ROSEGALLERY presents After Constable, a series of unique visions of the landscape of Hamstead Heath by Abelardo Morell. The show will run from 12 December, 2017 until 27 January, 2018.
In June of 2017, the photographer Abelardo Morell took a pilgrimage to England, visiting the landscape of nineteenth-century Romantic painter John Constable. In the hopes of capturing the spirit of Constable’s work, Morell pitched a tent in the middle of London’s Hampstead Heath. This tent, a constructed camera obscura, projected the surrounding landscape onto the earthen ground through a small aperture at the tent’s top. Describing his camera obscura, Morell stated, “I invented a device—part tent, part periscope—to show how the immediacy of the ground we walk on enhances our understanding of the panorama, the larger world it helps to form.”
Photographing the ground below him, Morell captured both the texture of the earth as well as its vast surrounding landscape: both macro- and micro-visions of Constable’s surroundings, caught in harmony on one plane. With this layering, the photographs blend both image and texture. Always drawn to the dimension of a painting’s surface, Morell sought to emulate texture in his own photographs. In Constable’s romantic visions of Hampstead Heath from the early nineteenth century, the painter captured the english landscape in gestures of tactile, thick paint. With the roughness of the ground underneath the projected sky, each photograph’s plane echoes a painting’s surface.

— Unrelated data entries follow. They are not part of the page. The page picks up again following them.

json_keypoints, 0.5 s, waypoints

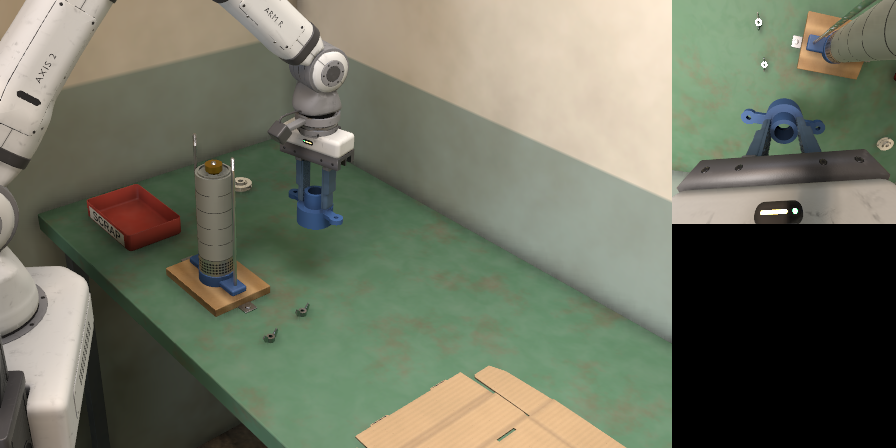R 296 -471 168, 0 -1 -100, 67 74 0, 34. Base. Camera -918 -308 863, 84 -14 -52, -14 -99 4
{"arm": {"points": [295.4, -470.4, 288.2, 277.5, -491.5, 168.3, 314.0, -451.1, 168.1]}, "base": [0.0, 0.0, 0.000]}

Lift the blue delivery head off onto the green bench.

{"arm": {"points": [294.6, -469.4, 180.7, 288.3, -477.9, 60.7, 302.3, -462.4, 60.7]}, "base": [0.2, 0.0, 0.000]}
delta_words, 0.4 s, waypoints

With Morell’s large scale camera obscuras, the artist has created a unique approach to landscape: a perspective filled with simultaneous visions. The photographer’s initial exploration of the tent camera came to him when he photographed the American West. In the shadow of the great American landscape photographers such as Carleton Watkins, Morell knew, as a Cuba-born, American photographer, he needed to explore his adopted country through the lens of his own private discoveries.
In After Constable, Morell brings his unique practice of double vision to the landscape of his inspiration, John Constable. Emulating the texture of Constable’s painting while in the painter’s own land, Morell honors Constable’s artistic influence while creating a vision of the landscape in his own unique style.